Please download the starter project and navigate yourself around. Open the Main.storyboard file and see the scenes order and flow, and go through the classes and see what is already implemented. When you feel ready, continue to the next parts where I guarantee that we will meet really interesting stuff!

Creating A Project In Google Cloud Platform Console

Before we are able to use any Translation APIs from Google, we must go through the process of creating a new project in the Google Cloud Platform Console, and ultimately to generate an API key that will let our app access the translation API and make requests to it, as well as to let Google keep track of the API usage. In this part I’ll take you through all necessary steps from creating a new project and enabling Translation API, up to generating the desired API key.

Note: I won’t go into details on how to set up a billing account. If you already have one then you’re all set, if not, you will be asked to create one when you will enable Translation API in the following steps. In that case, follow the on-screen instructions, give your credit card information and then proceed to the rest of the process.

So, to start, get connected to your Google account and then visit this page where Google Cloud Platform projects can be managed. If you have previous projects already created then you will find them here.

manage resources

Click to the Create Project button to the top side, and you’ll be navigated to a new page where you will provide a name for the project we are creating for our app. As you can see next, I named it Translation Project, but feel free to give any name you like. Once you are ready, click to the Create button.

Create Project

Wait for a few seconds while the new project is being created, and soon enough you’ll see it in the list of projects (if not, refresh the page after you see the notification that the project is ready).

Next, click to the Navigation menu (the sandwich menu on the blue bar), and select the option APIs & Services > Dashboard. Even though we have created a brand new project, no API has been connected to it yet, and that’s what we are after here.

API Service Menu

In the new screen make sure that the new project name (Translation Project or whatever you named it) is shown to the blue bar. If not, click on the down arrow and select it in the window that will appear. When you see it selected, click to the ENABLE APIS AND SERVICES button.

Enable API Services

The above action will take you to the API Library page:

API Library

In the search field type the word translation, and the Cloud Translation API will remain the only item on the page. Click on it.

Cloud Translation API

The following page provides some details about the API, as well as pricing information. As said already, the cost of using translation API is $20 per 1 million characters at the time of writing this post. Read whatever you find useful on that page, and then click on the blue Create button.

Enable API

If you have not a billing account already active, then most probably this is the time that you will be asked to created one. Google won’t let you proceed and enable the Cloud Translation API without having a billing account.
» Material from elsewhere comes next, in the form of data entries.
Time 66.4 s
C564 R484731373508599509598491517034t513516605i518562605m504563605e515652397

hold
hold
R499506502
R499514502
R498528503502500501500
After enabling the API, you’ll land to a new page containing details and its overview. At the top you’ll find a message saying that this API needs credentials, so let’s create them. Open the Navigation menu (sandwich menu) again, and go to APIs & Services > Credentials option. Somewhere in the middle of the page you will find a box titled APIs Credentials, and a blue button titled Create credentials. By clicking on it, you should see a list of options similar to the next image:

Create Credential Options

Click on the first option titled API key. A small window will pop up containing the new key created for you. This is what we want, but before we finish click on the Restrict Key button to the bottom of the small window:

Create API Key

You will be taken to the key details where you can restrict the key usage with two different types of restrictions:

  • Application restrictions
  • API restrictions

In Application restrictions you can allow specific kind of apps to be able to make requests using the given key. You could select, for example, the iOS apps option since we are going to use the key through an iOS app only.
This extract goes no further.